My blood boiled from the insult, but I managed to remain stoic as I walked to the door and pulled on the doorknob.  Holding the thick wooden barrier that separated us from the outside open as wide as I could, I said in a tone that said far more than my facial expression let on, “Please leave.”

We were about the same age, but that’s where the similarities ended.  Samantha Greene was a bottled bleach blonde with a height that made her stand an easy head taller than me.  Her large boned structure and appreciation of good food made her easily three times as wide as my slender, petite form, but, at that moment, it was my energy that dominated the space between us.

I pursed my lips as the frustrated woman pushed past me while muttering indignations in such a low level that I didn’t bother to try to understand them.  Her  body language and tone of voice were enough to clue me in to the meaning of the words spewing from collagen infused lips that were painted a brilliant ruby red.

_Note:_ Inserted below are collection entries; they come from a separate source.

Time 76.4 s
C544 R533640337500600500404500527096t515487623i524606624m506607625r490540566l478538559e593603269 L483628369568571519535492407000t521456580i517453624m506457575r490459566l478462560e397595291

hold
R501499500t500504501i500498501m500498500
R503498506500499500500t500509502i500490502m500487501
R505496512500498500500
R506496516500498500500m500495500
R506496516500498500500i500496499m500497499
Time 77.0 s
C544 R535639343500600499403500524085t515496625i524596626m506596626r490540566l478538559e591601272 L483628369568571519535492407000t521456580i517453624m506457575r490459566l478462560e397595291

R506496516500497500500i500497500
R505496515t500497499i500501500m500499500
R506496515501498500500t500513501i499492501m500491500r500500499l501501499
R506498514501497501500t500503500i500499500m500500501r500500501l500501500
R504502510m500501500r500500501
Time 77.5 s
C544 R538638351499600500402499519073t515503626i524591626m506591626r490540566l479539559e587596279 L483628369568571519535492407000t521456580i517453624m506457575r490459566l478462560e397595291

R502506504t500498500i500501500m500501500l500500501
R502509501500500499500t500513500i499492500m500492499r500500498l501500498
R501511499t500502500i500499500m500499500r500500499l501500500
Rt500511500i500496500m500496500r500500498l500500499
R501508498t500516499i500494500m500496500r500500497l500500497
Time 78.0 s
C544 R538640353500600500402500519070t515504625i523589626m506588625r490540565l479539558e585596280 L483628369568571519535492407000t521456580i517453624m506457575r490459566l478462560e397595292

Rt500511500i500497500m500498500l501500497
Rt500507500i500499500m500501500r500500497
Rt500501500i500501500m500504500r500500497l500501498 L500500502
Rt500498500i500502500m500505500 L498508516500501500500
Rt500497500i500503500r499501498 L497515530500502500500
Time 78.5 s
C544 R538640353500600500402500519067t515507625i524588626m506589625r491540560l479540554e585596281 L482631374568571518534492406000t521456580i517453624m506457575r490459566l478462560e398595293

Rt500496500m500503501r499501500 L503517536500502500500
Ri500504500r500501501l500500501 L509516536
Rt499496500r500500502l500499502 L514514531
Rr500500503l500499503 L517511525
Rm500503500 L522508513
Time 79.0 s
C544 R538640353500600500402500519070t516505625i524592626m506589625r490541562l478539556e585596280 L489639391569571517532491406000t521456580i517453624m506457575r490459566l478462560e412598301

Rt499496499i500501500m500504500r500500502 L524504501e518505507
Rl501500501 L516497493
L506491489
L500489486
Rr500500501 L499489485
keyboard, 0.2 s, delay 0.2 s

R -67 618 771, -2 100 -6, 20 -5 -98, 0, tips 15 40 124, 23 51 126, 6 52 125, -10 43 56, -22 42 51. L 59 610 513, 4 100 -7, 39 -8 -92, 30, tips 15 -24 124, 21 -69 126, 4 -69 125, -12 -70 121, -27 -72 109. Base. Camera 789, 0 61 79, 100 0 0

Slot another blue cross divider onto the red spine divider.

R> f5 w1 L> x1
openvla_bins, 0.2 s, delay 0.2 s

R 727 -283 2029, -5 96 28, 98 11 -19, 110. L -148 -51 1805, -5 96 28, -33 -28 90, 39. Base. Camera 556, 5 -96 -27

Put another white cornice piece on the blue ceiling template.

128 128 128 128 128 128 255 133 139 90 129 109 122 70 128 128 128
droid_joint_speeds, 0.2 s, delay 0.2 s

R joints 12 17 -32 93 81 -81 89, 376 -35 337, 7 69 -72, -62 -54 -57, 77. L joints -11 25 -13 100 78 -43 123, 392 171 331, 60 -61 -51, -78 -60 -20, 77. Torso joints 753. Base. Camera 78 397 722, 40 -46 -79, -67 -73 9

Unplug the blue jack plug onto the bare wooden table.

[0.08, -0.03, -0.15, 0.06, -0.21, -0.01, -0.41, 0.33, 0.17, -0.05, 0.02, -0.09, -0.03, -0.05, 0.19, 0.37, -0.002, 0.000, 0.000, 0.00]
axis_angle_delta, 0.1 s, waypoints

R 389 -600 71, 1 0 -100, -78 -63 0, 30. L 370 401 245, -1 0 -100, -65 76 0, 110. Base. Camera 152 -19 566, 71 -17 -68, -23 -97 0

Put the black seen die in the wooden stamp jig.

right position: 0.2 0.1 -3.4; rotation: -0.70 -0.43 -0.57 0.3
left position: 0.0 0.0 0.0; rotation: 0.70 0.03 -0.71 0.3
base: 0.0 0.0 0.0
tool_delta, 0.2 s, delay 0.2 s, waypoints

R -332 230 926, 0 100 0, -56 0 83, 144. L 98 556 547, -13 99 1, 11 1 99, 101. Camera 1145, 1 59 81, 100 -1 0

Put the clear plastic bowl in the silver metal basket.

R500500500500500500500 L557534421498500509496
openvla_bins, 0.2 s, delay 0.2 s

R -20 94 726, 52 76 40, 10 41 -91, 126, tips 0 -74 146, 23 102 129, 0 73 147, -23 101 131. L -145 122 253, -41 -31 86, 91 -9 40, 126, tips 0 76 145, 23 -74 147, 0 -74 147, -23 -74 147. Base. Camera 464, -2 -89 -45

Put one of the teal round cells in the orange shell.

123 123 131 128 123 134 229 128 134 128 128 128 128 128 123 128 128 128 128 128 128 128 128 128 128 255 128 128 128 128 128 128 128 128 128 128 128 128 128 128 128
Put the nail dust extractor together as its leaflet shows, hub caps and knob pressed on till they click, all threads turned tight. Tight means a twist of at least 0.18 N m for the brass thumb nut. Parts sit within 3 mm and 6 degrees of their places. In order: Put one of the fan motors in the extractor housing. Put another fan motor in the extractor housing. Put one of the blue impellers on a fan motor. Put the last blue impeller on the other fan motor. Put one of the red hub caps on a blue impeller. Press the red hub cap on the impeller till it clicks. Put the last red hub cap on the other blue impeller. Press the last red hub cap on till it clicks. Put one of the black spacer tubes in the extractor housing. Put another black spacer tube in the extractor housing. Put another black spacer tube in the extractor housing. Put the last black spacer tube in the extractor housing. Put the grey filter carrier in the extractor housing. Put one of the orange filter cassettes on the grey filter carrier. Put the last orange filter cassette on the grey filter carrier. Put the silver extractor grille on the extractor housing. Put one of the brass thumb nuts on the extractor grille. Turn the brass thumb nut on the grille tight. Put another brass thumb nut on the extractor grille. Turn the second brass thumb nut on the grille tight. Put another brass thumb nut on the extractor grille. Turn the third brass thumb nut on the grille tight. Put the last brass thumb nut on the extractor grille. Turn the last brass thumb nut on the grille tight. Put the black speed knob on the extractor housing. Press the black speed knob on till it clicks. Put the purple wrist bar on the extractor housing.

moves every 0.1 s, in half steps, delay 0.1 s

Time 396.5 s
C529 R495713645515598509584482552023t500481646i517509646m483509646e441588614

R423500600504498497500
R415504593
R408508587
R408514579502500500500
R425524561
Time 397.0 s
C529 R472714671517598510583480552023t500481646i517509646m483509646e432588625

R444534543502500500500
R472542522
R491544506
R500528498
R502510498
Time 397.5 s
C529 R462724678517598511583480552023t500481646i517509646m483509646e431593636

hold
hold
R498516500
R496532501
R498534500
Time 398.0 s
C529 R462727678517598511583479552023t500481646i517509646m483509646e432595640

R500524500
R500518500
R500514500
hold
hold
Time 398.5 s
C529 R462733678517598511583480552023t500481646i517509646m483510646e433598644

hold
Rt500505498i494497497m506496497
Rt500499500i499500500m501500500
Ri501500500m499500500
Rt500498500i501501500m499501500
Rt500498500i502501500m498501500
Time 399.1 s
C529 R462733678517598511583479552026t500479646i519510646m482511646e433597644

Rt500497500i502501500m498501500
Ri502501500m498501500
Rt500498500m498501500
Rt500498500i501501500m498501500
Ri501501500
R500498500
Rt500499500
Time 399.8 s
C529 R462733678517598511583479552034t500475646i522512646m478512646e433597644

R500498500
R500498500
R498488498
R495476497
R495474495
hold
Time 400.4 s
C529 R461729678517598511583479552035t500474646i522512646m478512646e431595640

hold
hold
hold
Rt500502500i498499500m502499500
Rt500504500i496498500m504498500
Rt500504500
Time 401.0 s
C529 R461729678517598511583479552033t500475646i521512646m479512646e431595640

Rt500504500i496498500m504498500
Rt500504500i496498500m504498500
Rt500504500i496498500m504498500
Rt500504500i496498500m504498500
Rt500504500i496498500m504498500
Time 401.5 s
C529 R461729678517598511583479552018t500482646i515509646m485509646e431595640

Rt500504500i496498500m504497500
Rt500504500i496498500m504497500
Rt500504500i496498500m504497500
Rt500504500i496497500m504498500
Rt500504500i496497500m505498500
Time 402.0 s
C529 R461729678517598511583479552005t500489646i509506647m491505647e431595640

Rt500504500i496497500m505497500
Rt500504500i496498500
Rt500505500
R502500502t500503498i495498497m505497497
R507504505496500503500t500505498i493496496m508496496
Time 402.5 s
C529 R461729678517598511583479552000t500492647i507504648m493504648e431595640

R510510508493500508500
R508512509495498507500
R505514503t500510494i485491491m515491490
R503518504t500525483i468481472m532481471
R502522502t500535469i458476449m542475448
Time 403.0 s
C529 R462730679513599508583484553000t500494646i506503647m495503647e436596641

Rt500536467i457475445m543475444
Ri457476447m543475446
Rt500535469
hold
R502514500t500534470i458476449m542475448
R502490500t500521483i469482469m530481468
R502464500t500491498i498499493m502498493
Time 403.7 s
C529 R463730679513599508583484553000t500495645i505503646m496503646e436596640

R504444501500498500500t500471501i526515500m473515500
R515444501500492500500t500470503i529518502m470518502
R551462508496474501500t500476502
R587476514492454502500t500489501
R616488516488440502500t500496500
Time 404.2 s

Standing in the doorway, I watched as Samantha aggressively marched to a grey Volkswagen Jetta that was parked along the curb in front of my house.  The sound of the car door slamming after she slid behind the driver’s wheel was only exceeded by the screeching of tires as the vehicle raced away.

After closing the thick oak exterior door to my circa eighteen hundred home as if it weighed a ton, I leaned against it and sighed.  I’d grown weary of the life I’d foolishly created for myself in the small Pennsylvania town that was located on the edge of the Pocono Mountain region.

Having moved there three years earlier after a rough breakup with, Rob, my overbearing fiancé, I’d hoped to find peace and balance within the life of a small town.  Instead, I simply attracted more of the same. The only difference was that I was now picking and choosing who I did psychic readings for.

I’d made up my mind to completely stop doing the readings.  I’d taken up writing novels and I wanted to only focus on that, but, somehow I’d get talked into doing just one more.  It was enough to drive me mad at times.  I was furious with myself for not having the where-with-all to say no to these people.  I felt like I was trapped on a hamster wheel that wouldn’t slow down enough for me to get off.  My sanity’s saving grace was the friendship I’d developed with the town veterinarian, Kenzie McGovern.